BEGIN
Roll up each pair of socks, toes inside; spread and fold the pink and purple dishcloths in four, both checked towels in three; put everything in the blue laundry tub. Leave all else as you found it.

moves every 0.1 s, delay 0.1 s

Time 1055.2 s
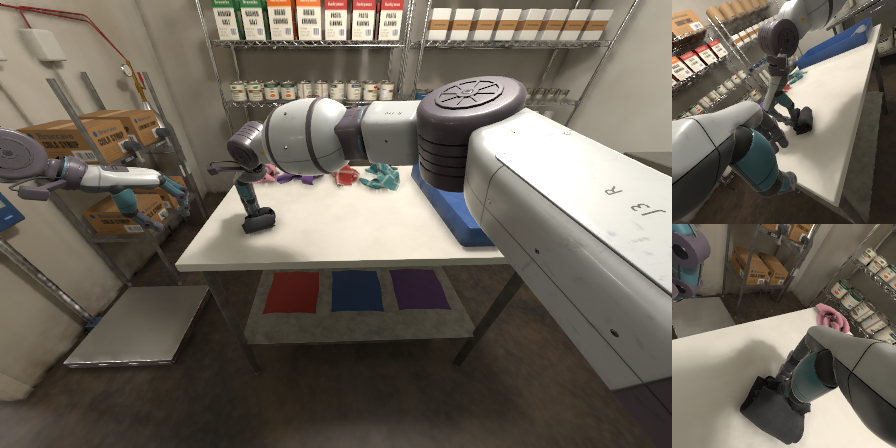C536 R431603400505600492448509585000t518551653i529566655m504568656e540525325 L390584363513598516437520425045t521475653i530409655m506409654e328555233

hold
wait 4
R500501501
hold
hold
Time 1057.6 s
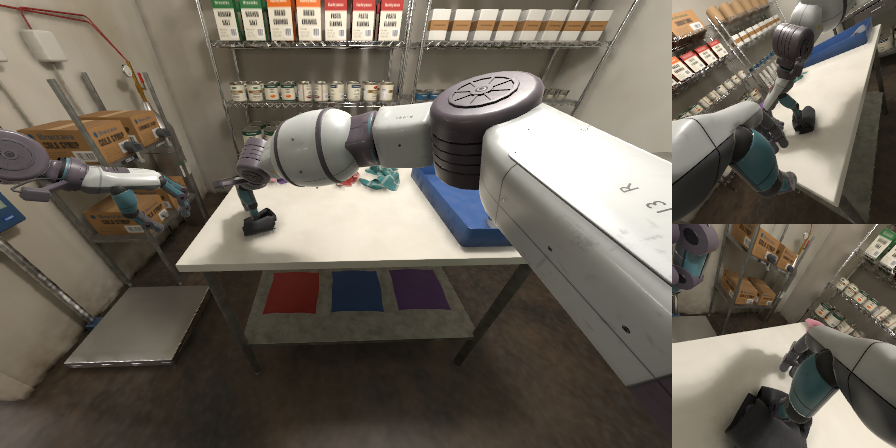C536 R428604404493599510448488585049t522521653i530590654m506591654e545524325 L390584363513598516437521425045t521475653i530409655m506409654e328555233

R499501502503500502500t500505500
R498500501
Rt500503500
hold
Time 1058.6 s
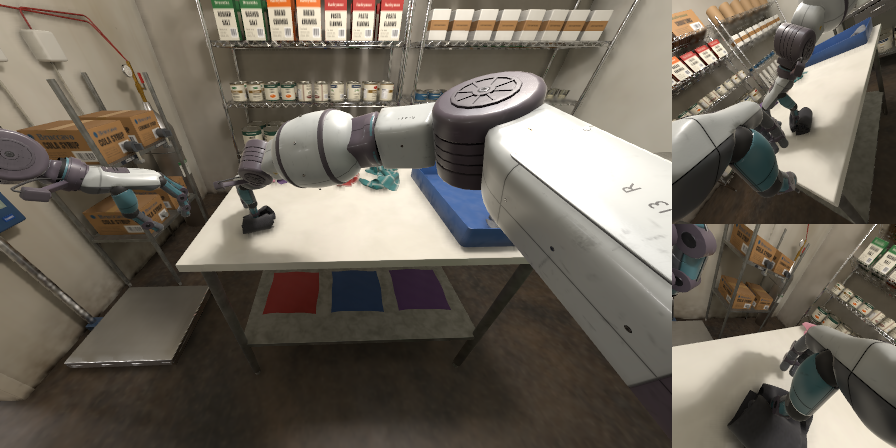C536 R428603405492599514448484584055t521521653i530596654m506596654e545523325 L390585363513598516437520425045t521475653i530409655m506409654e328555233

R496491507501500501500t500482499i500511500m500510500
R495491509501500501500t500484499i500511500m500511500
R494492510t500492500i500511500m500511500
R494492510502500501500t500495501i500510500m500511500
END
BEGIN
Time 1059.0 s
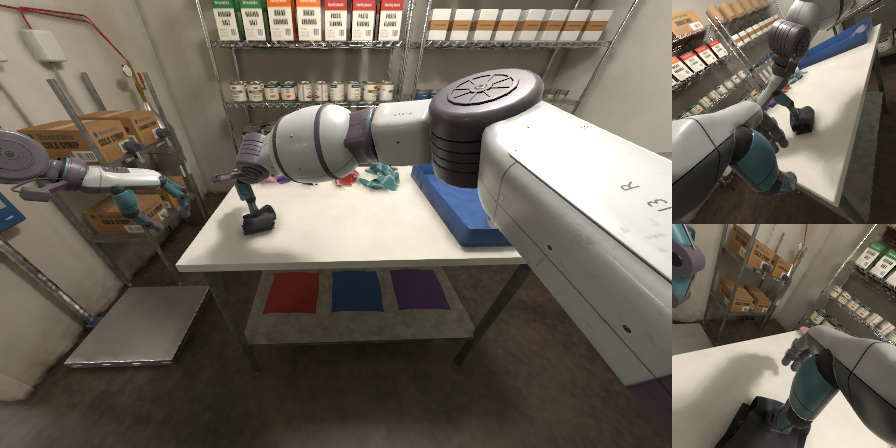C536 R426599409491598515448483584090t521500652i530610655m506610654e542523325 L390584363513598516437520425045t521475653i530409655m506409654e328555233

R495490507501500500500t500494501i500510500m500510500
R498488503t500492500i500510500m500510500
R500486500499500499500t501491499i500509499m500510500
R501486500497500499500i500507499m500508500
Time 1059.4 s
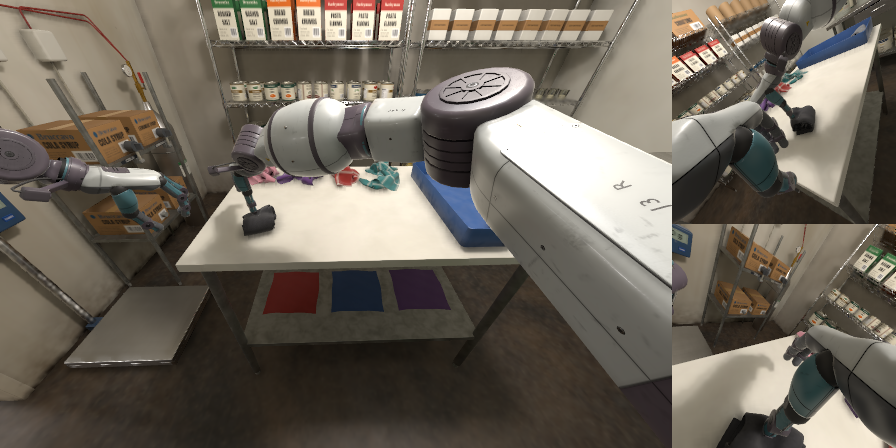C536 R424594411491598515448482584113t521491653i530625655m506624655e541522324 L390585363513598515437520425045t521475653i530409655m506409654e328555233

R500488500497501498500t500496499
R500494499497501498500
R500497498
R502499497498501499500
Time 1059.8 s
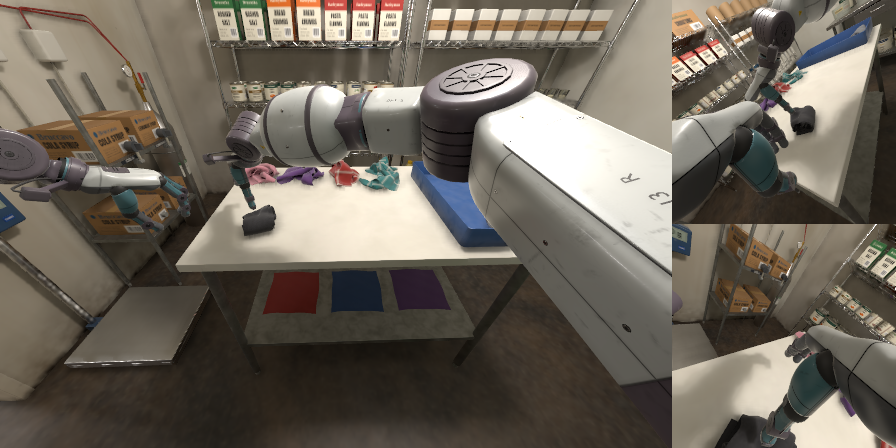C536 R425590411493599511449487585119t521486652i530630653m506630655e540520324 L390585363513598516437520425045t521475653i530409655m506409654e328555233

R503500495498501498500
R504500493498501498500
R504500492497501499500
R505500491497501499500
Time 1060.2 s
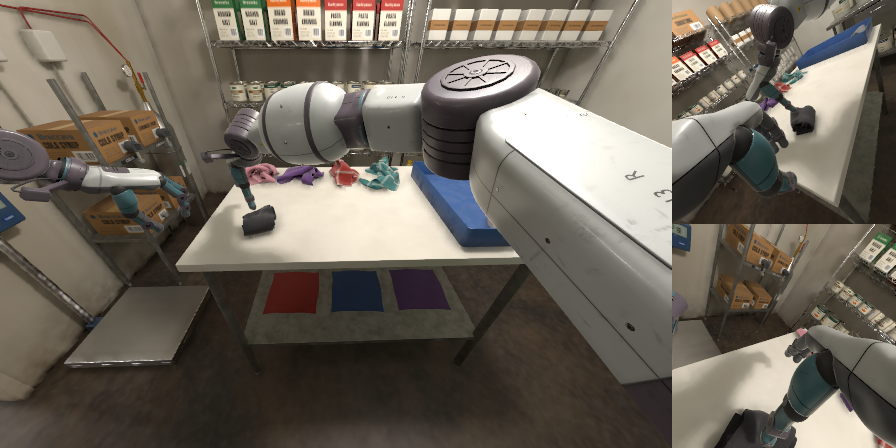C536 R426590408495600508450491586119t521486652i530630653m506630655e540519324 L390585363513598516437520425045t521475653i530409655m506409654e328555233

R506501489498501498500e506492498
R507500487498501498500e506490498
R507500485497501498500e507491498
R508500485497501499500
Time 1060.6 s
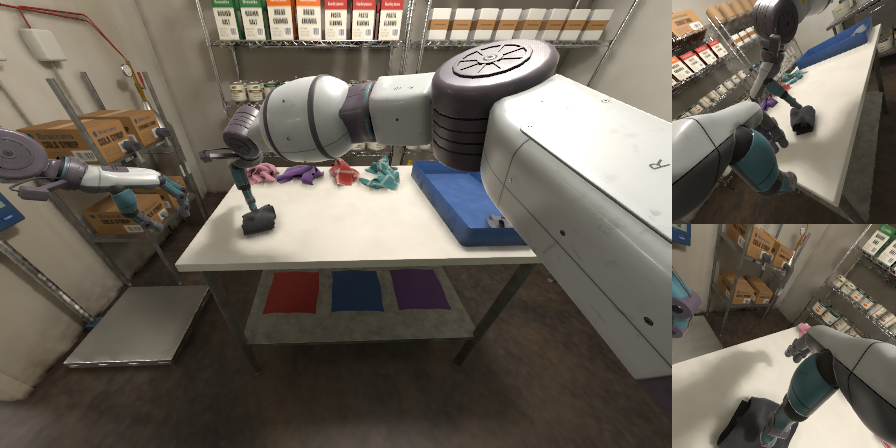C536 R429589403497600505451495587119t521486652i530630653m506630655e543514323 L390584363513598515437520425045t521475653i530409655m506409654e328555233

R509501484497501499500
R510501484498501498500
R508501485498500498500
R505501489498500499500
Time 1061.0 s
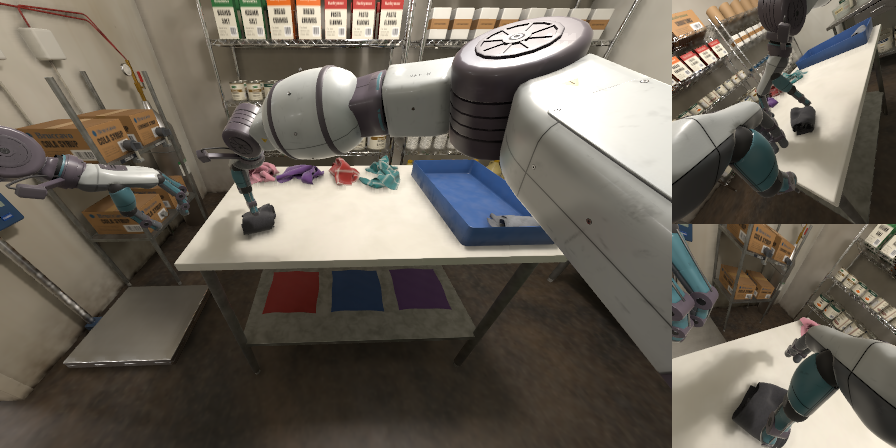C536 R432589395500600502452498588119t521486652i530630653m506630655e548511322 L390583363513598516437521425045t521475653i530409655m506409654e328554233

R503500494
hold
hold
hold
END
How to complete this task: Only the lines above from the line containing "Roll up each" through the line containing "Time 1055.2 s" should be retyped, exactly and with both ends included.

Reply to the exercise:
Roll up each pair of socks, toes inside; spread and fold the pink and purple dishcloths in four, both checked towels in three; put everything in the blue laundry tub. Leave all else as you found it.

moves every 0.1 s, delay 0.1 s

Time 1055.2 s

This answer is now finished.